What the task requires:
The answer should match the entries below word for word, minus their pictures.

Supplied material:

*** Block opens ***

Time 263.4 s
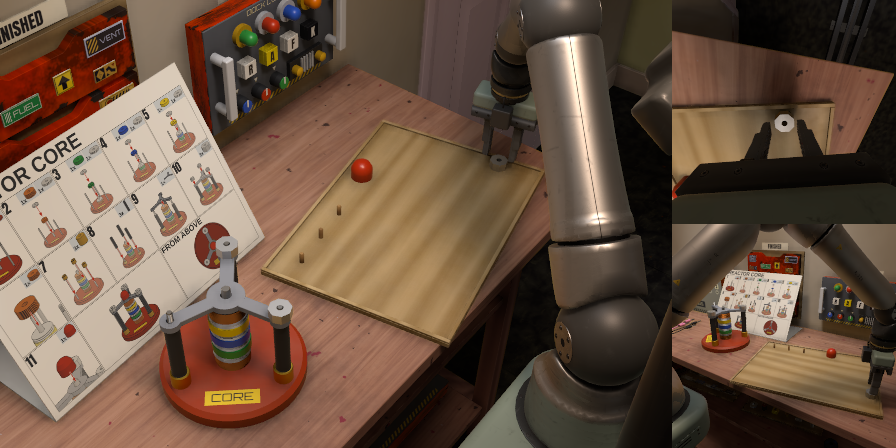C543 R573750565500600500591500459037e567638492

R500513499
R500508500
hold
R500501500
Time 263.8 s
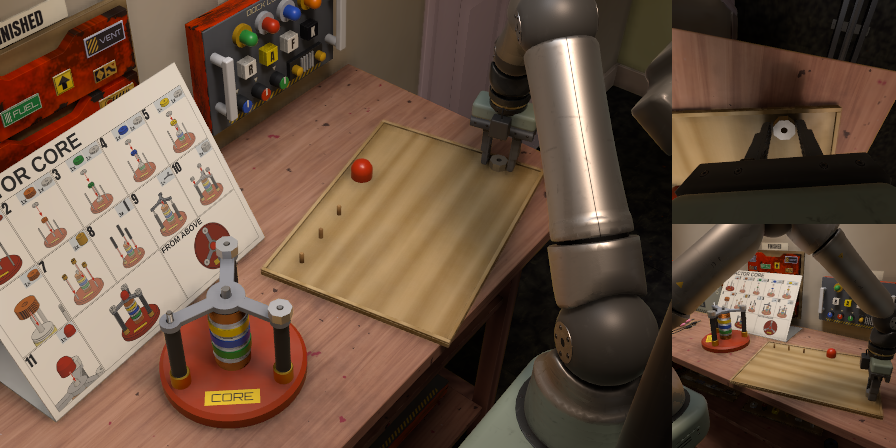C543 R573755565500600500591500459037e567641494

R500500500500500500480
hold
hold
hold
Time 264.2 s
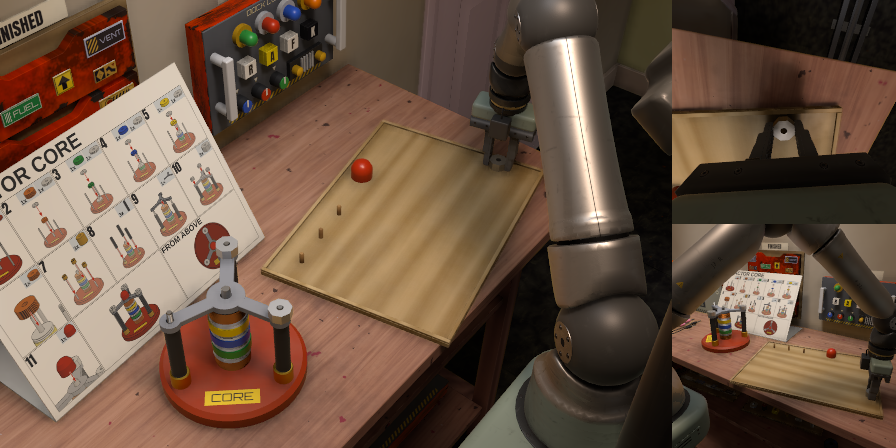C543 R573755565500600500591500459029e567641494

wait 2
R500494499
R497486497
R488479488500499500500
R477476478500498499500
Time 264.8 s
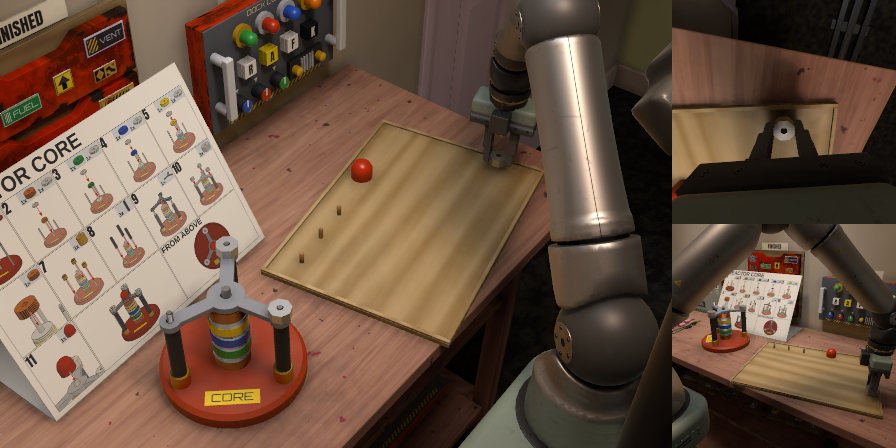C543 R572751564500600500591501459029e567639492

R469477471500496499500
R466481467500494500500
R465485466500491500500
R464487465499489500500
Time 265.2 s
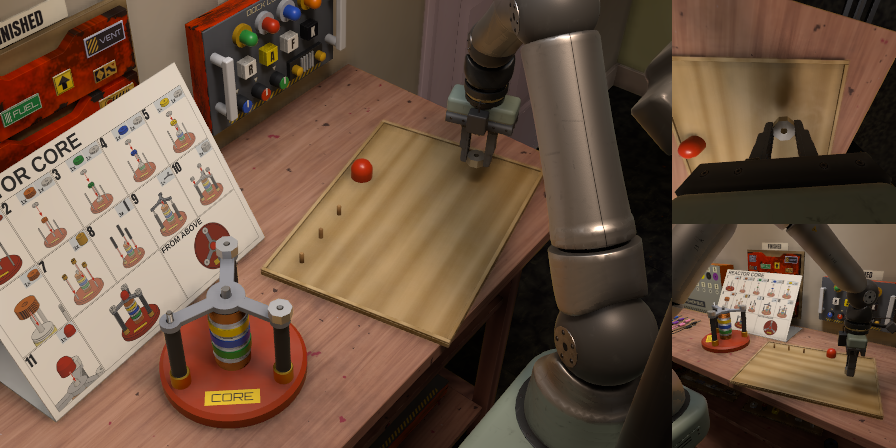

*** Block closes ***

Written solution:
Time 263.4 s
C543 R573750565500600500591500459037e567638492

R500513499
R500508500
hold
R500501500
Time 263.8 s
C543 R573755565500600500591500459037e567641494

R500500500500500500480
hold
hold
hold
Time 264.2 s
C543 R573755565500600500591500459029e567641494

wait 2
R500494499
R497486497
R488479488500499500500
R477476478500498499500
Time 264.8 s
C543 R572751564500600500591501459029e567639492

R469477471500496499500
R466481467500494500500
R465485466500491500500
R464487465499489500500
Time 265.2 s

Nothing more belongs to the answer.